If you are an adoptive parent, you have probably experienced many encounters with the unexpected. For most of us, a significant and painful unexpected “surprise” was infertility. We expected we would become pregnant fairly easily. But that is not what happened.
Instead, our children joined our families via adoption. We attune to and love the children whom we adopted and value the unique notes that they infuse into our family symphony.
When families are composed of so many different elements, the unexpected becomes the norm
Adoptive parents need to become pros at handling and preparing for the unexpected. Curveballs arrive from many sources. Sometimes the surprises unfold through our child’s unique interests and talents. A family who can’t carry a tune in a bucket finds delight in the talent of their musically gifted child. An athletic clan is stunned by the artistry of their child who builds with Lego, wood, or recycled materials skillfully and effortlessly.
The unexpected is not always fun or comfortable
Sometimes unexpected factors are more challenging, like a child’s medical issues that were unforeseen because of incomplete medical histories. Sometimes it is the world that delivers the unexpected, e.g., the pandemic that we faced in 2020. Sometimes it is Mother Nature who drops a fair share of the unexpected and unpleasant on our doorstep in the form of floods, hurricanes, wildfires, and tornados.
As an Intentional Parent you know it is imperative to plan ahead to predetermine your responses. You create a well-stocked Adoption Attuned emergency preparedness kit. This kit will include some atypical elements which I will list further in this blog post.
Being proactive about the unexpected telegraphs a message of preparation and safety
It makes visible and demonstrates your ability to meet any unexpected challenges. This reassures your children and helps reduce their anxiety and concerns. An additional bonus is that preparation will strengthen your ability to meet whatever comes your way. You will avoid the chaos that occurs when danger looms and everyone rushes to make last-minute preparations. This frees your time to reassure your kids that you have done your best to prepare the family to face and survive an impending danger. It also serves as a useful model for the value of intentional preparation.

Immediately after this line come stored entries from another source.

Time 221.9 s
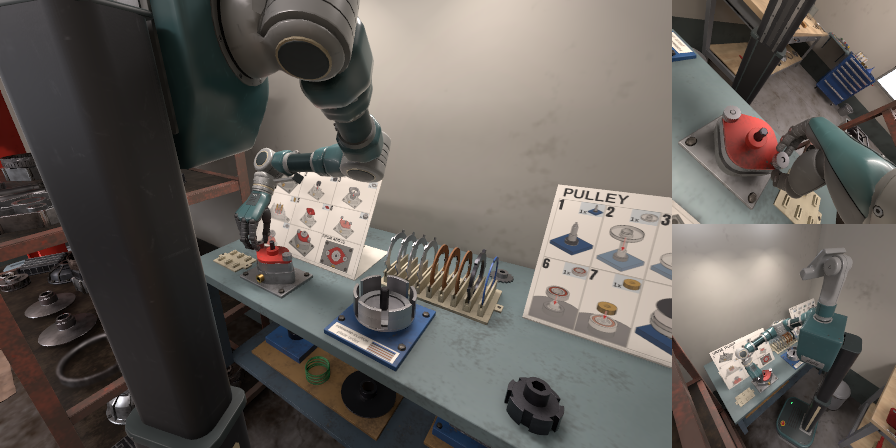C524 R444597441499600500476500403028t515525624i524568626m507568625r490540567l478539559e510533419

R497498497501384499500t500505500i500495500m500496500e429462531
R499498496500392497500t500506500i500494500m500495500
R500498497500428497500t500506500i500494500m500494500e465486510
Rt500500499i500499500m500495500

Adopted children experienced the unexpected loss of family
So, it is understandable that they will be especially concerned about the safety and permanence of their adopted family. Family fracture is absolutely something that they do not want to experience again. This danger and the fear it evokes feels quite real to them. Completing observable preparations offers our children tangible and visible evidence that we are aware and that we have things in hand.
It is important that we commit to ensuring that we have prepared properly for the possibility that a disaster might strike. It could be a health crisis, a car accident, or extreme weather that might turn our lives suddenly upside down. A dire event could come out of the blue and cause a permanent disability or even death. Our home could be destroyed in a natural disaster.
In anticipation of unexpected possibilities
Write your wills, sign Advanced Directives, and create guardianship plans. Keep them on file and accessible. Ensure that the person you wish to name as guardian actually agrees to take on this immense responsibility. Don’t just assume that they would be willing. Be certain that they are educated on Adoption Complexity and Adoption Trauma, and know what it would mean to parent with an Adoption Attunement approach. As your children grow, periodically revisit this decision to verify that the named guardian is still willing and is still a good fit for your children.
Keep your Emergency Preparedness Plan with your wills. Clearly label it with the names of the people you have designated to care for your children. Inform the guardians where they will be able to find it if disaster should befall your family.
How might your family benefit from talking about disaster preparedness?
In my own family, my grandson has known since he was four who would care for him if anything ever happened to his mom and dad. We felt it was important to talk about this because he’d known several people who had unexpectedly died. He could recite the succession of caregivers. Periodically he would confirm with me the names of the people who would care for him if anything happened to his parents. Clearly, it provided him with a degree of comfort.
Like my grandson, all kids live in the world. They hear about unexpected tragedies happening all of the time–like car accidents, house fires, hurricanes, etc. Bringing the topic into the open creates the opportunity to reassure them. Letting them know that you’ve prepared and planned ahead will increase their sense of safety.
In summary, do plan for the unexpected. An Emergency Plan is something that you hope you never need to use. Yet, in the midst of disaster or tragedy, you don’t want to find yourself without an Emergency Plan.
Some of the things your Emergency Preparedness Plan should include:
- Doctors’ names and contact information
- List medications they are taking
- Children’s schedules, activities, and hobbies
- Describe your approach to discipline
- If your child attends school,
- a copy of the IEP or other education plan
- One name of a supportive educator in your child’s life
- Their teachers’ names
- List the important people in your child’s life and their current contact information
- List support people you have used, e.g., therapists, coaches, and support groups
- List other helpers or mentors who work with your child now or in the past.
- List the skills and approaches that would help them find adoption-competent professional (refer to Adoption Attunement Quotient for help)
- List websites relevant to any diagnoses or special characteristics your child has.
- List the parameters and responsibilities of your Open Adoption agreement if you have one. Include contact information.